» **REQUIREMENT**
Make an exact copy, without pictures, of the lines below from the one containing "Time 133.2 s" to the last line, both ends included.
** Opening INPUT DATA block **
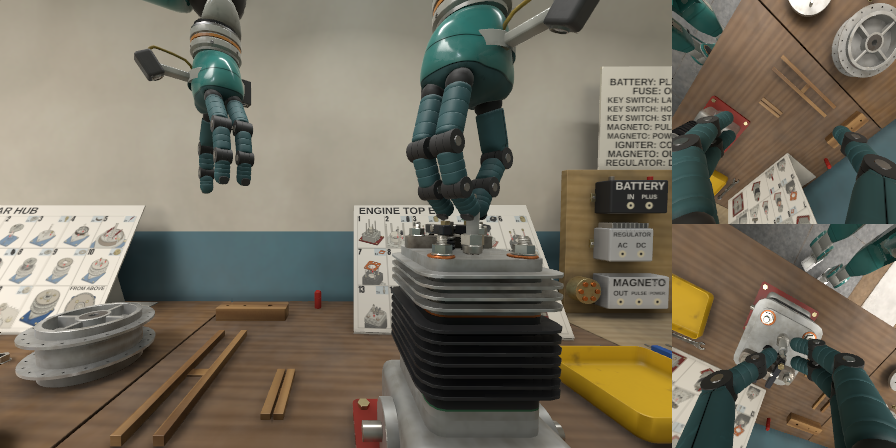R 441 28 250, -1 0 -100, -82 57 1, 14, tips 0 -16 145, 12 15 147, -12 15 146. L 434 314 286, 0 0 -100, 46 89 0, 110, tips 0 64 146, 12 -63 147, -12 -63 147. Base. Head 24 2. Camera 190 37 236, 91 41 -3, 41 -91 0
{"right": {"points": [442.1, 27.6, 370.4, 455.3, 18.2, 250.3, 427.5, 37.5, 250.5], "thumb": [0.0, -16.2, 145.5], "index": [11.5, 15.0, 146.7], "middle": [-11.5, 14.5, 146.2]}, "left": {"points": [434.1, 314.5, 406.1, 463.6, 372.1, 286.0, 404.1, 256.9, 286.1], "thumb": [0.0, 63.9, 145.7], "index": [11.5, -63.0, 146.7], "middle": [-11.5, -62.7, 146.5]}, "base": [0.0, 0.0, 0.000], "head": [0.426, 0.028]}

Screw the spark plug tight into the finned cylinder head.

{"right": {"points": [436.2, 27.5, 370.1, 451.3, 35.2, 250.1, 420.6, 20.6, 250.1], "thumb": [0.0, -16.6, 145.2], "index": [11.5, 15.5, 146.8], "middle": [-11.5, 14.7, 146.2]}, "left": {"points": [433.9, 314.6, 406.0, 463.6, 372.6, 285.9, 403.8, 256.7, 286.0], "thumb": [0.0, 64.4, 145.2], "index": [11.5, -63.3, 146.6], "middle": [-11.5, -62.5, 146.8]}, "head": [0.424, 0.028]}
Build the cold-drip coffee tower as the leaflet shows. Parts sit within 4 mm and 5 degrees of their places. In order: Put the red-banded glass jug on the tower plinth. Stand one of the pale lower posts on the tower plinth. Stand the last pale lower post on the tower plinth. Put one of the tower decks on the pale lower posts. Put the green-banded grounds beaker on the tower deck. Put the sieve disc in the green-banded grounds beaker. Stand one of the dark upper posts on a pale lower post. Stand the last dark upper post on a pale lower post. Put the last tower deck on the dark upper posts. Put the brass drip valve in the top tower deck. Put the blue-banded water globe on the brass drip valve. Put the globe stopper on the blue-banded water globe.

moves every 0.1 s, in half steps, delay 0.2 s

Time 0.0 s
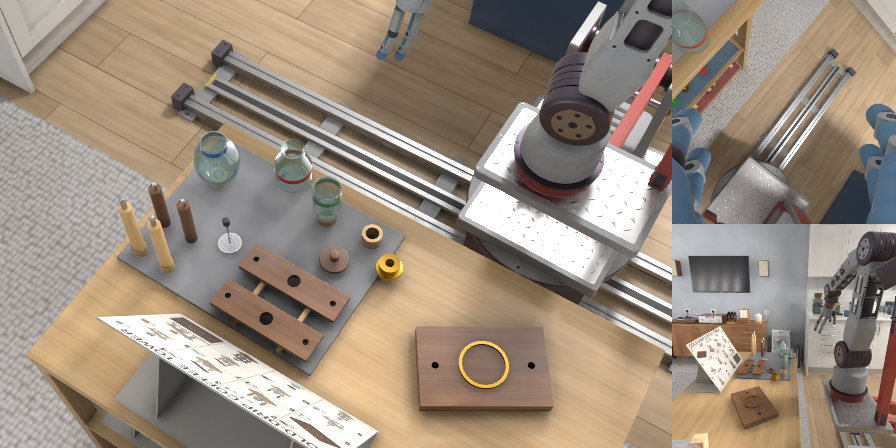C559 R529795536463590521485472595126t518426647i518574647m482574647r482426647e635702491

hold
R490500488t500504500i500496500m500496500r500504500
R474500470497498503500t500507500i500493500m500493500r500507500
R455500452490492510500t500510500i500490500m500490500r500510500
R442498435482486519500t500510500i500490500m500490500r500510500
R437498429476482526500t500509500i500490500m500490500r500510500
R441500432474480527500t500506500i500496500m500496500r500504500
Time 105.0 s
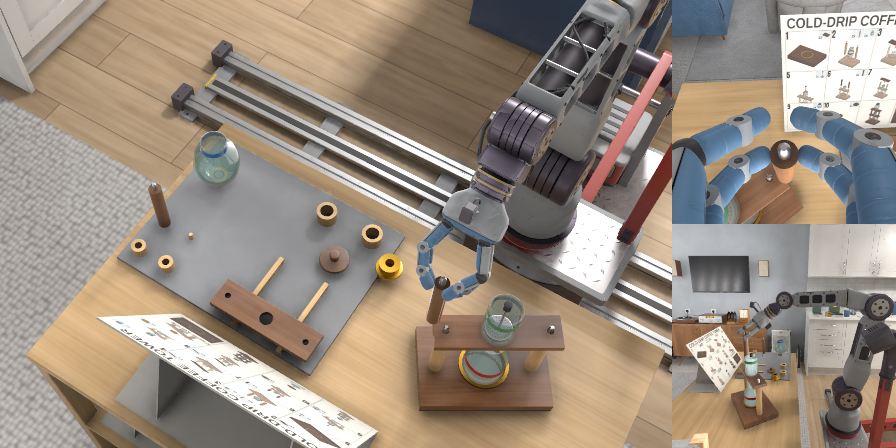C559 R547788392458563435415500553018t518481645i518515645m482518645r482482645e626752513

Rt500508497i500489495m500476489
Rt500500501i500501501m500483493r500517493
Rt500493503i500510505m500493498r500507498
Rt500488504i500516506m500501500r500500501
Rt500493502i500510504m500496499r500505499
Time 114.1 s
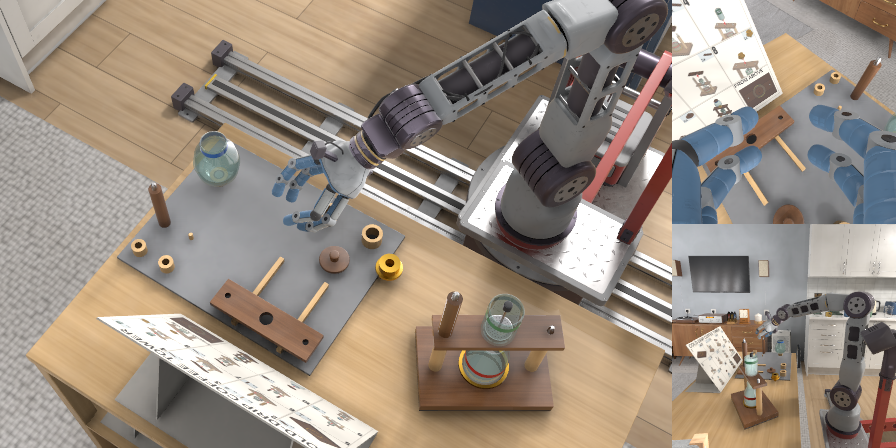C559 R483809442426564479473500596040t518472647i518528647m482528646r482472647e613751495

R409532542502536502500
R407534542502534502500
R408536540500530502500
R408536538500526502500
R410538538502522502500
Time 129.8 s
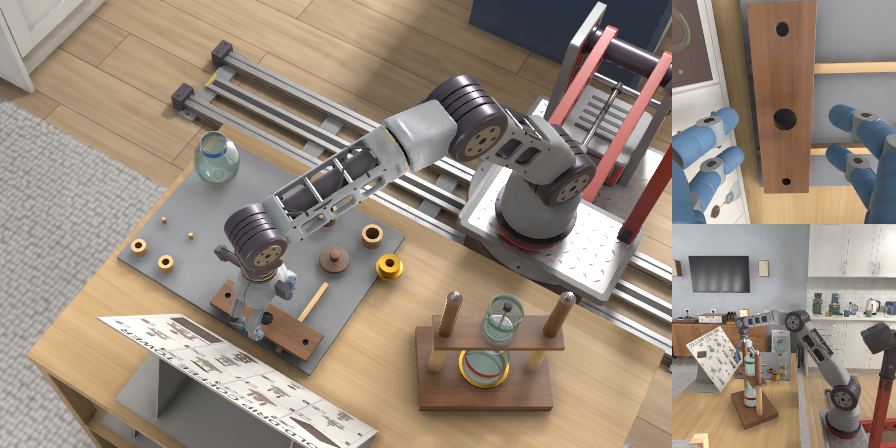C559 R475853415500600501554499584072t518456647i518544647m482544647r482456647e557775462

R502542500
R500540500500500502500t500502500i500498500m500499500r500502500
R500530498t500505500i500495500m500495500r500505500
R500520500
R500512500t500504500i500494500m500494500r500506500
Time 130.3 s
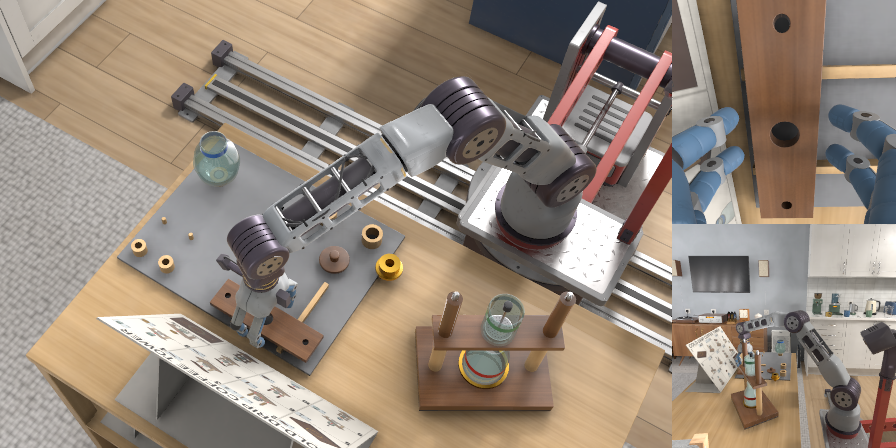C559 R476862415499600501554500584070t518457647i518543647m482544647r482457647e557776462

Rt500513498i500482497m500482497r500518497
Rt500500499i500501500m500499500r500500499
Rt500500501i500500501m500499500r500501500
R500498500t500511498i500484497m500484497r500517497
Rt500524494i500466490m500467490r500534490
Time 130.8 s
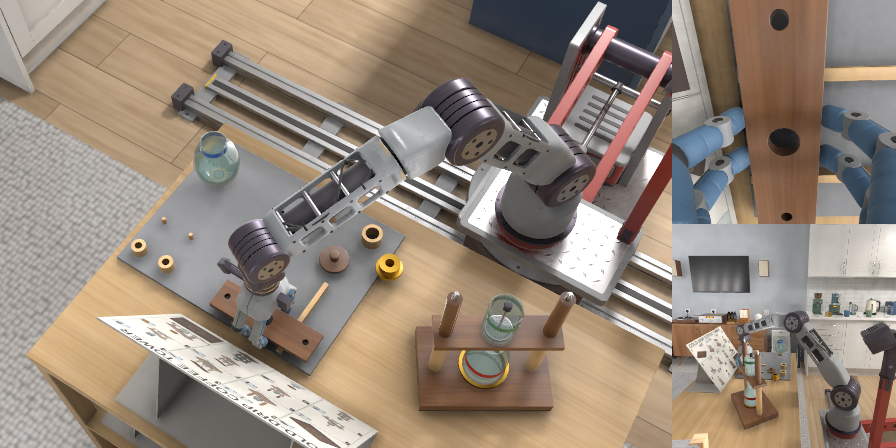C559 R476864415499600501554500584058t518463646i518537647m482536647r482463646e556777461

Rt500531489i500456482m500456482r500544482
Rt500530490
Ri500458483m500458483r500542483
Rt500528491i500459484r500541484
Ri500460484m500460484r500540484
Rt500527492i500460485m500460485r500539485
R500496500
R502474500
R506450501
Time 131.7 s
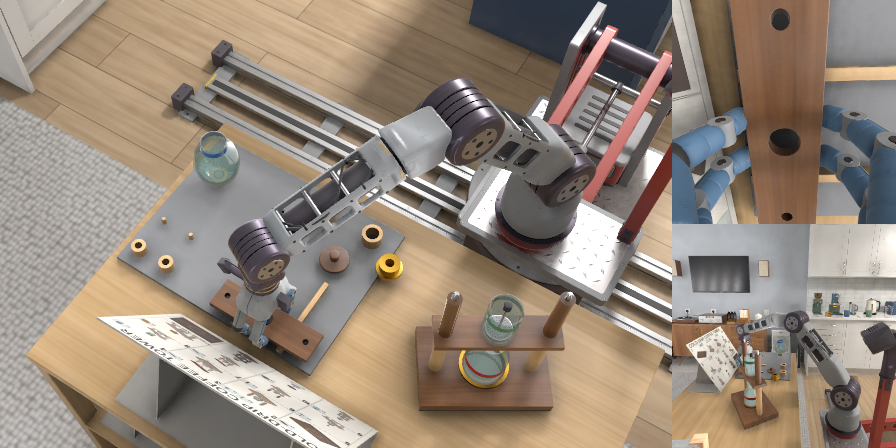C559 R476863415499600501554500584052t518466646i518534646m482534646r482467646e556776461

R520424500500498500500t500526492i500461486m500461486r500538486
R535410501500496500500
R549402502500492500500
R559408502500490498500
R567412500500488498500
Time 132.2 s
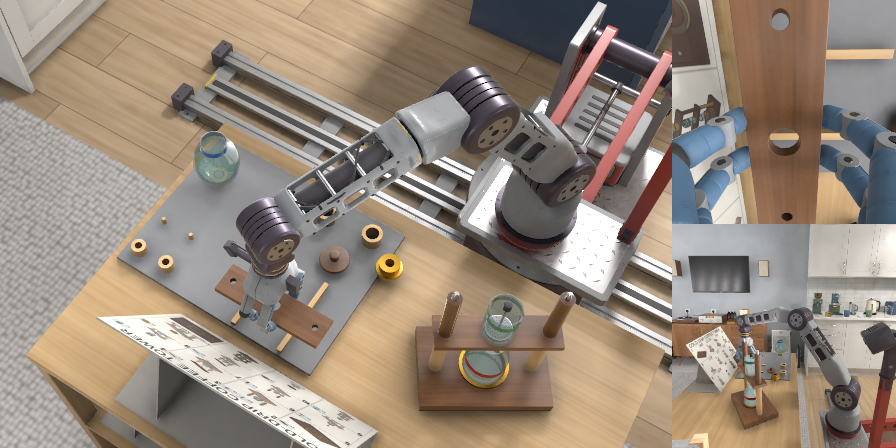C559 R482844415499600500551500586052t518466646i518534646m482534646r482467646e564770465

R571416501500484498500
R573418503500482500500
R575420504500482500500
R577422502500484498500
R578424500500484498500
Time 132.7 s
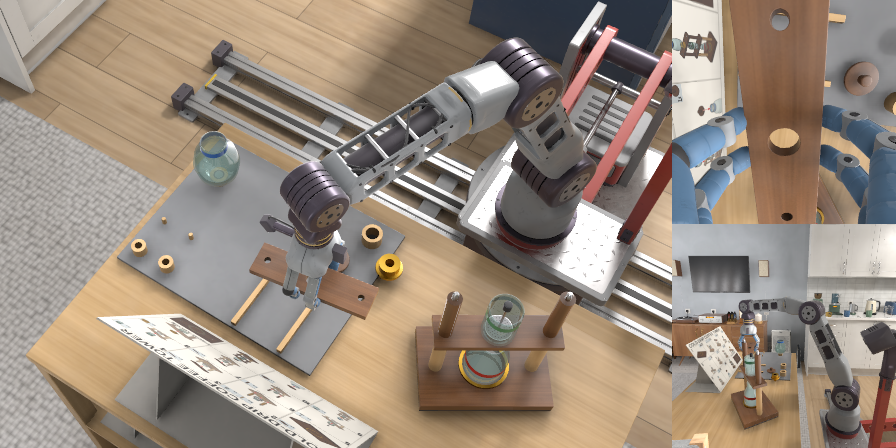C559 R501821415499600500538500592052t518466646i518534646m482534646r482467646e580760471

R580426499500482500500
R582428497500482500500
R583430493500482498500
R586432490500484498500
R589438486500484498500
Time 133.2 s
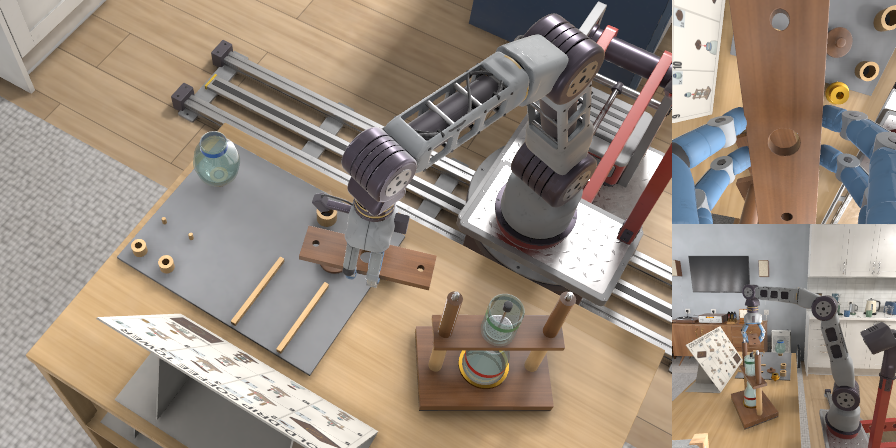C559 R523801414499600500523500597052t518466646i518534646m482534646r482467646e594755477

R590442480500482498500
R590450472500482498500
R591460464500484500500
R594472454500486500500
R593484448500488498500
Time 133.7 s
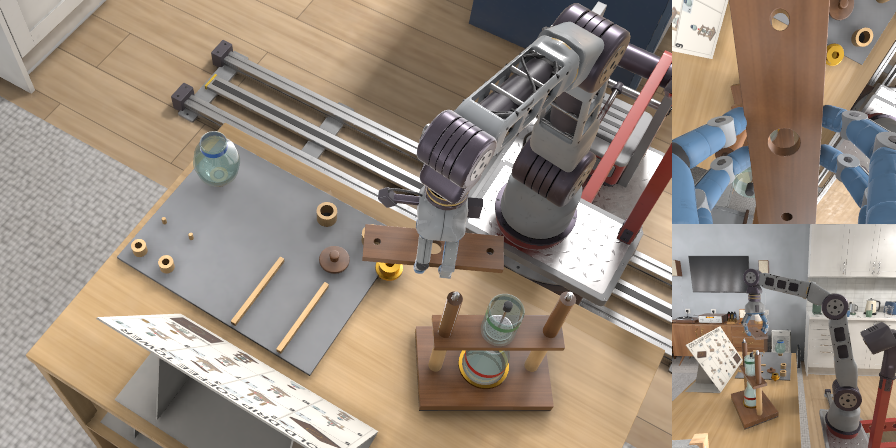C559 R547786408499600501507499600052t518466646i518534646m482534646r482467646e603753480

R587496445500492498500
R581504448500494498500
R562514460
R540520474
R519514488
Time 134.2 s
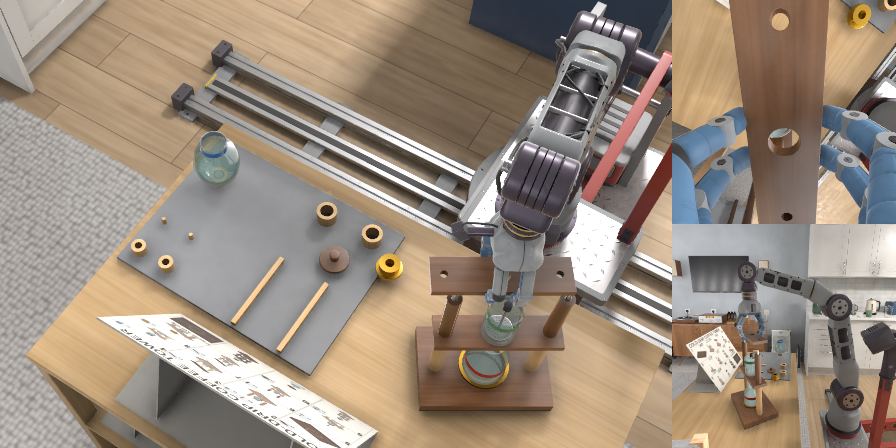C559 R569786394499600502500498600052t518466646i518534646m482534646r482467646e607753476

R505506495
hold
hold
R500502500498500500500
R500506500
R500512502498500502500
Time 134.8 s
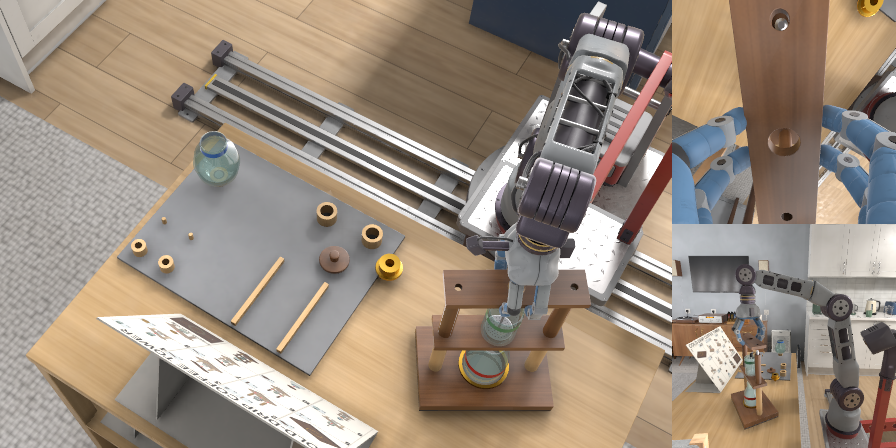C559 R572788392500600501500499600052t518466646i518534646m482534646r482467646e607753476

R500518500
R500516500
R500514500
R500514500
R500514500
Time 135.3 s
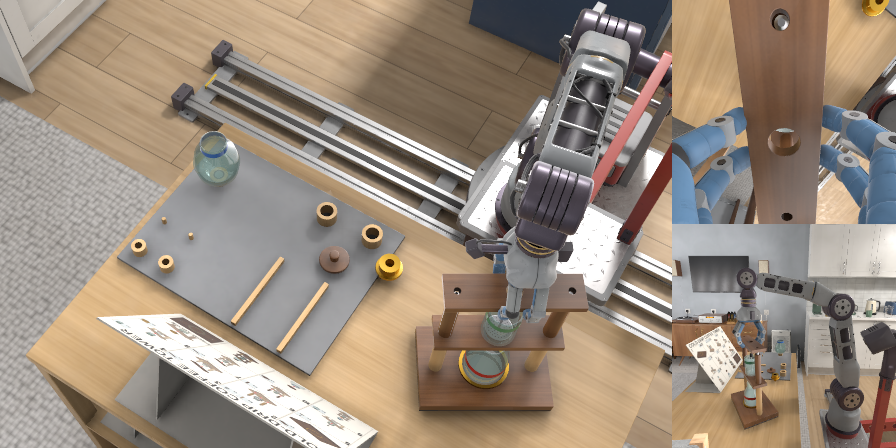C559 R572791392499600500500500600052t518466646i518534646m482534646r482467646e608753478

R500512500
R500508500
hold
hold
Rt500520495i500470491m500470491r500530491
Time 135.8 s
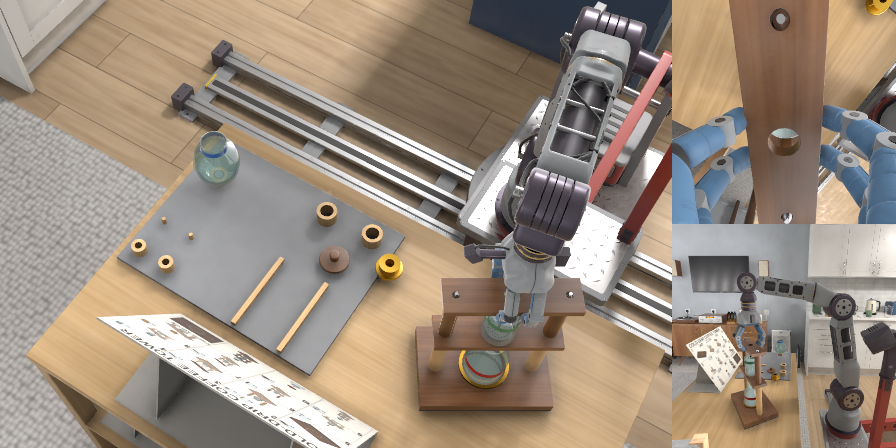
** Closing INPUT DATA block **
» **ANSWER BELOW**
Time 133.2 s
C559 R523801414499600500523500597052t518466646i518534646m482534646r482467646e594755477

R590442480500482498500
R590450472500482498500
R591460464500484500500
R594472454500486500500
R593484448500488498500
Time 133.7 s
C559 R547786408499600501507499600052t518466646i518534646m482534646r482467646e603753480

R587496445500492498500
R581504448500494498500
R562514460
R540520474
R519514488
Time 134.2 s
C559 R569786394499600502500498600052t518466646i518534646m482534646r482467646e607753476

R505506495
hold
hold
R500502500498500500500
R500506500
R500512502498500502500
Time 134.8 s
C559 R572788392500600501500499600052t518466646i518534646m482534646r482467646e607753476

R500518500
R500516500
R500514500
R500514500
R500514500
Time 135.3 s
C559 R572791392499600500500500600052t518466646i518534646m482534646r482467646e608753478

R500512500
R500508500
hold
hold
Rt500520495i500470491m500470491r500530491
Time 135.8 s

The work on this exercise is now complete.